在医院想起这些,在医院里工作,有一个同事闲来无事见我故事,我说故事嘛,好吧,那就说一个这样的一“故事“”吧。
小学三年级我是班长,成绩也靠前,从来不缺老师的关爱和小伙伴羡慕的眼神。
当时班里有个傻大个,深秋了上面还是只有一件短袖,下面裤子经常沾着灰,有时是穿的太久了,有时是其他同学踢打留下的。。。
有次中午傻大个在教室追着几个同学跑,我刚好到教室,正好展示班长的作用。我叫住了傻大个,他紧紧咬着牙一脸倔强,瞪着那几个人。旁边一个女同学告诉我,傻大个的“午饭”被那几个人抢走了。我走到那几个人那里让他们把午饭还给傻大个,中间有个人指了指地上,课桌间隙中躺着一只很大的胡萝卜,已经沾满了灰尘,显然吃不了了。这时候傻大个也走了过来,弯腰捡起他的“午饭”,抬头对我说,他们踢我的午饭,还打我,我没还手,真的。

我分明看到他眼里有亮光在闪,傻大个说完走出教室,用自来水清洗了下胡萝卜,吃掉了。
旁边那几个人并没有意识到自己做了什么,我有点生气,让他们每人“赔偿”了五毛钱(滥用了权利),凑了几块钱到小卖部买了个面包给傻大个,他看了看,收下了,但是没有立刻吃。
课间到办公室交作业,我和班主任说了这件事(打小报告的心理,我想让那几个人知道欺负人的后果),结果班主任说她这几天忙,让我代替她去傻大个家里做个“家访”。

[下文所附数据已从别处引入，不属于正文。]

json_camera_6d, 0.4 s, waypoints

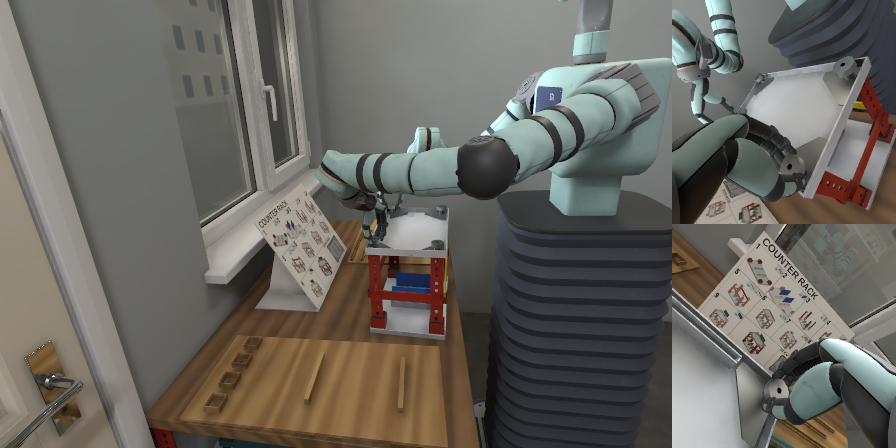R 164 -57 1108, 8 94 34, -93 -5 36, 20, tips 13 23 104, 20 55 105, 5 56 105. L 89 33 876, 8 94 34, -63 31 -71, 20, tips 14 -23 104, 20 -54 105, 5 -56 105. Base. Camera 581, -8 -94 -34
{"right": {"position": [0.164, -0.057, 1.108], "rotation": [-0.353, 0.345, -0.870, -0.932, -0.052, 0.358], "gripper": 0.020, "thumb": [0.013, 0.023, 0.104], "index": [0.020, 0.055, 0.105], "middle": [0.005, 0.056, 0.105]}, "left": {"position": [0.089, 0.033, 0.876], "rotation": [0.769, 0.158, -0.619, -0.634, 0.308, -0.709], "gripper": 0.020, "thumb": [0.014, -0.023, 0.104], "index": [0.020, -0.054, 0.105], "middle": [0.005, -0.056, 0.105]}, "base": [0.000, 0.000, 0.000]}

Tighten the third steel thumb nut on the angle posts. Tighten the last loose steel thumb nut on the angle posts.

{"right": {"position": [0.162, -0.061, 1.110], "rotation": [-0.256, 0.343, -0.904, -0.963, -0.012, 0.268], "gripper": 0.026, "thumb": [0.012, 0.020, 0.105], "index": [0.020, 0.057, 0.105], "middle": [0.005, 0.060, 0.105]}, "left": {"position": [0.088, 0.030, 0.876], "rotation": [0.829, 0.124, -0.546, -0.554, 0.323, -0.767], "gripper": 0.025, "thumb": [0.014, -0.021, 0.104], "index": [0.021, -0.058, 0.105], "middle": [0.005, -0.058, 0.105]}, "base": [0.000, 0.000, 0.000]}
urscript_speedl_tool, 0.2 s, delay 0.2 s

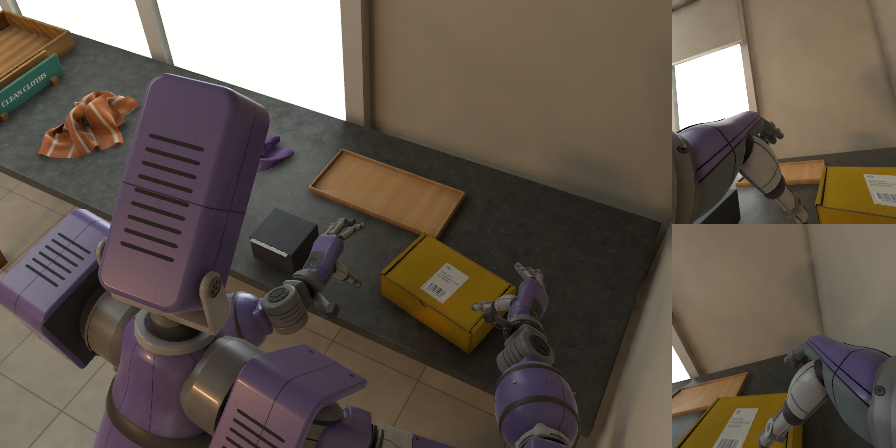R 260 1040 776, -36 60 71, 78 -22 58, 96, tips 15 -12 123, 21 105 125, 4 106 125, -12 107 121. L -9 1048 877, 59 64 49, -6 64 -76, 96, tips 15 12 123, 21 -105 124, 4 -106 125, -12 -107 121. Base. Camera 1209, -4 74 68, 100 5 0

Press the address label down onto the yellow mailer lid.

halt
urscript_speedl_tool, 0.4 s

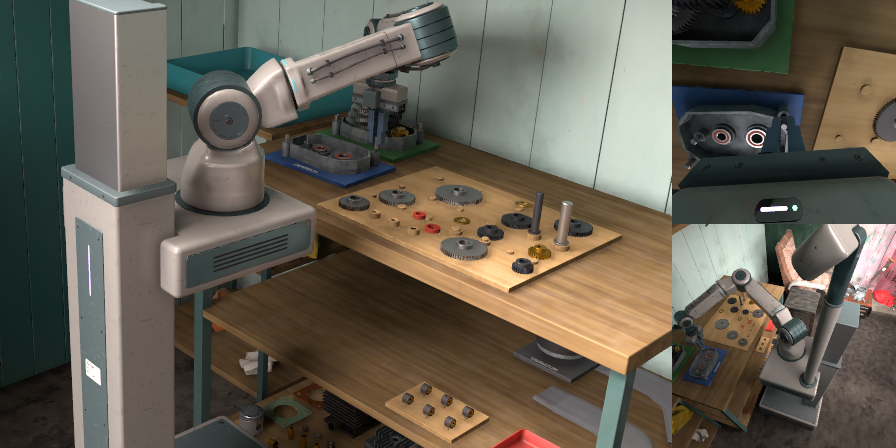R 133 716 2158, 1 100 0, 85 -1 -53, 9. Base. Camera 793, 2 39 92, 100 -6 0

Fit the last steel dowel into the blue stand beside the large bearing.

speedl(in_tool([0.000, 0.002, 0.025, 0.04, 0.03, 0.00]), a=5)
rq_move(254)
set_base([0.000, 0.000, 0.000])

于是放学后我就和傻大个一起到了他家,其实离我家也不远。只不过他的家太小了,两间我们当地人用来放煤球和自行车的小房子。一间作简易厨房,一间作卧室,我走进卧室眼睛适应了好几秒才能看清屋内。两张破烂不堪的木板床,稍大的上面躺着傻大个的母亲,偏小的那张应该就是傻大个的床,床下还塞了一个同样破烂的小木凳。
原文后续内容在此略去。